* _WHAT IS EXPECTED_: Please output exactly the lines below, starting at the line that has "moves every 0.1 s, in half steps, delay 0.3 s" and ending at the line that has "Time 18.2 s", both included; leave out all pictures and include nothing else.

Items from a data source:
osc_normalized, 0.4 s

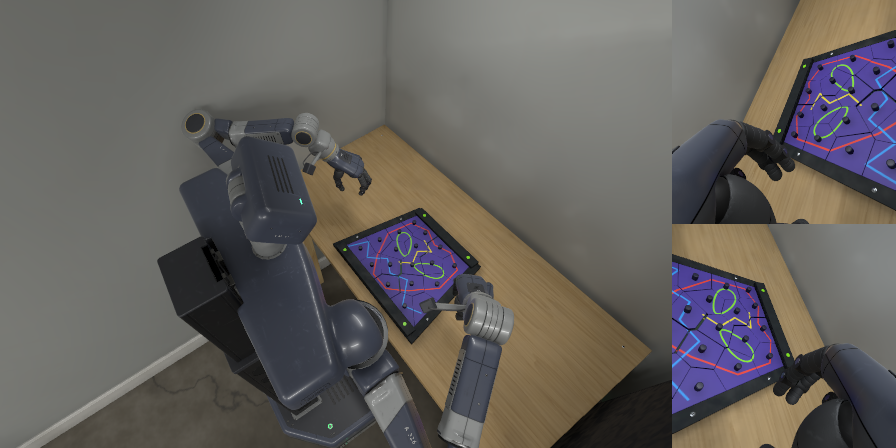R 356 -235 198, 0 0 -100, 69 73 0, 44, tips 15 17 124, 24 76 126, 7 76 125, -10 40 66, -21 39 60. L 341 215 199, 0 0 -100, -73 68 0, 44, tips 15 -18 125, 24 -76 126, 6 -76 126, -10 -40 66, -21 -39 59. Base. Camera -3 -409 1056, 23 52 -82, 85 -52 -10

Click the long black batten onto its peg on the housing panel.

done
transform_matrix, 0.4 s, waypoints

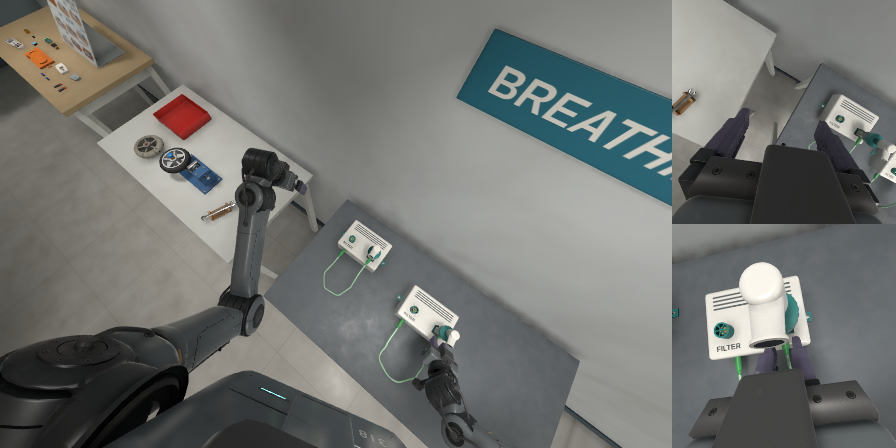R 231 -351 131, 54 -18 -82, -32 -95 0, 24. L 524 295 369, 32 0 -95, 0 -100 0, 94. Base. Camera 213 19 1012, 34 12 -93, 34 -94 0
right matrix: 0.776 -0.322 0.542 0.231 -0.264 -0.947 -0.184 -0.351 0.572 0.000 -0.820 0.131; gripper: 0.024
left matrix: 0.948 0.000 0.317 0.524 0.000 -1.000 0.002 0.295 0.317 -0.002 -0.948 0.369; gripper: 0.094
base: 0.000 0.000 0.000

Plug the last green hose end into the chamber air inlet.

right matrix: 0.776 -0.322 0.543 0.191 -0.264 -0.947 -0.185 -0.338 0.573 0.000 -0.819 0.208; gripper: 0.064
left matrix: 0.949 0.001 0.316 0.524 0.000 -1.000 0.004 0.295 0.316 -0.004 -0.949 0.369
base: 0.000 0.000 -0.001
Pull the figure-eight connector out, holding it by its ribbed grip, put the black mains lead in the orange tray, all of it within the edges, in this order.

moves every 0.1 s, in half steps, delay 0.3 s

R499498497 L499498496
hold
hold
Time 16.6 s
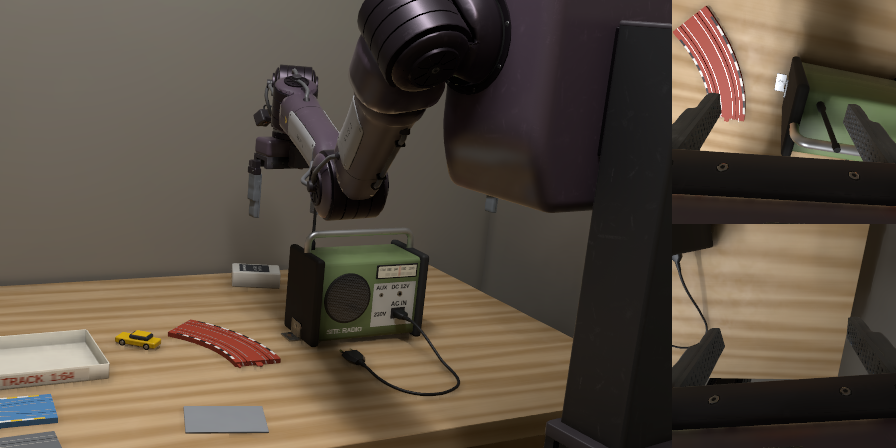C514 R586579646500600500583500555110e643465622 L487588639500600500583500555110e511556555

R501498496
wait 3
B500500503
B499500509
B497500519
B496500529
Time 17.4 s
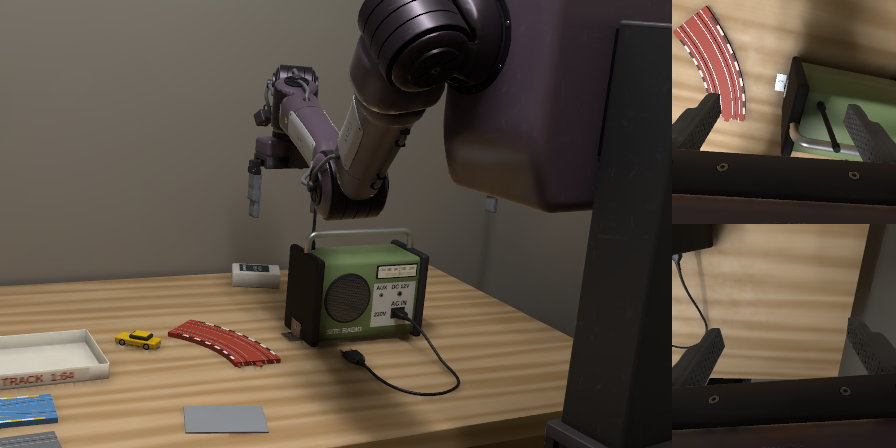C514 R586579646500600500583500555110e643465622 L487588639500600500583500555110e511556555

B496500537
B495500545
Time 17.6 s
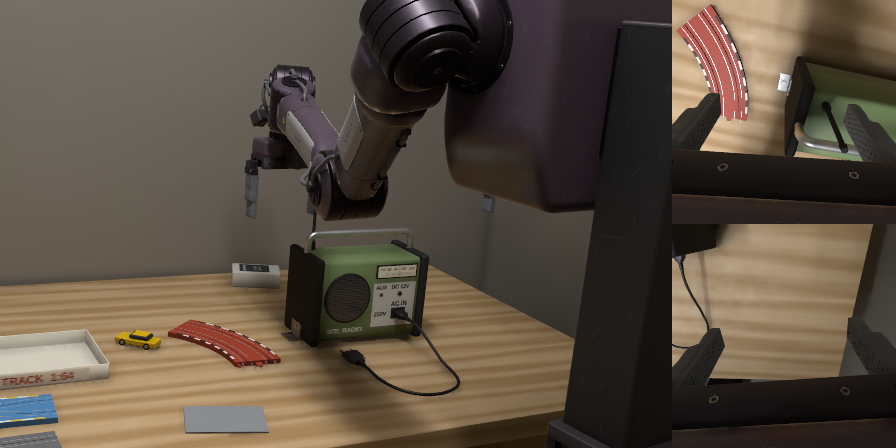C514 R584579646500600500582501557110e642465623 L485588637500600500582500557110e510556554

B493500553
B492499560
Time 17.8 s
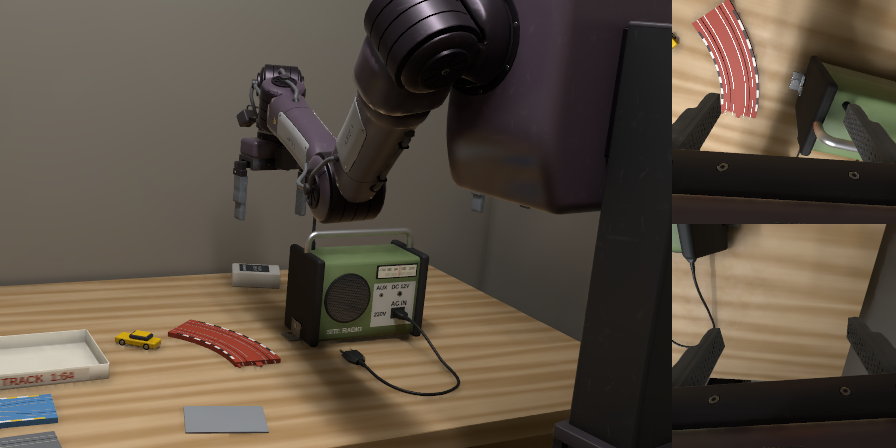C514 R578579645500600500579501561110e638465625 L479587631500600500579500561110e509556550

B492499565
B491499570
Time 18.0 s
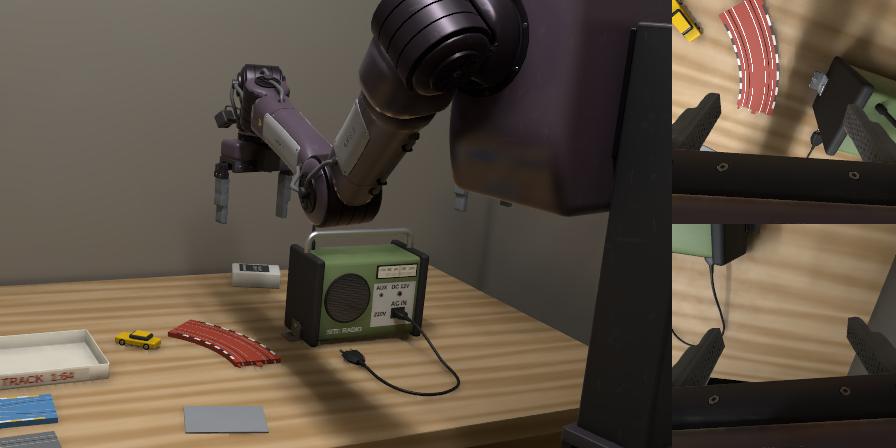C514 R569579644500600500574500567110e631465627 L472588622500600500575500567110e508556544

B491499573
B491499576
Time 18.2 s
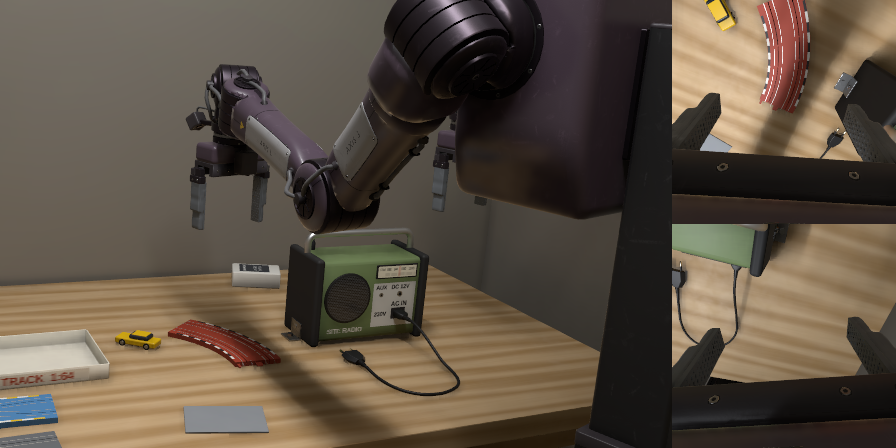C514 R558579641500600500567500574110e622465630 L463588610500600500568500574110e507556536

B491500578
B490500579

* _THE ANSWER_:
moves every 0.1 s, in half steps, delay 0.3 s

R499498497 L499498496
hold
hold
Time 16.6 s
C514 R586579646500600500583500555110e643465622 L487588639500600500583500555110e511556555

R501498496
wait 3
B500500503
B499500509
B497500519
B496500529
Time 17.4 s
C514 R586579646500600500583500555110e643465622 L487588639500600500583500555110e511556555

B496500537
B495500545
Time 17.6 s
C514 R584579646500600500582501557110e642465623 L485588637500600500582500557110e510556554

B493500553
B492499560
Time 17.8 s
C514 R578579645500600500579501561110e638465625 L479587631500600500579500561110e509556550

B492499565
B491499570
Time 18.0 s
C514 R569579644500600500574500567110e631465627 L472588622500600500575500567110e508556544

B491499573
B491499576
Time 18.2 s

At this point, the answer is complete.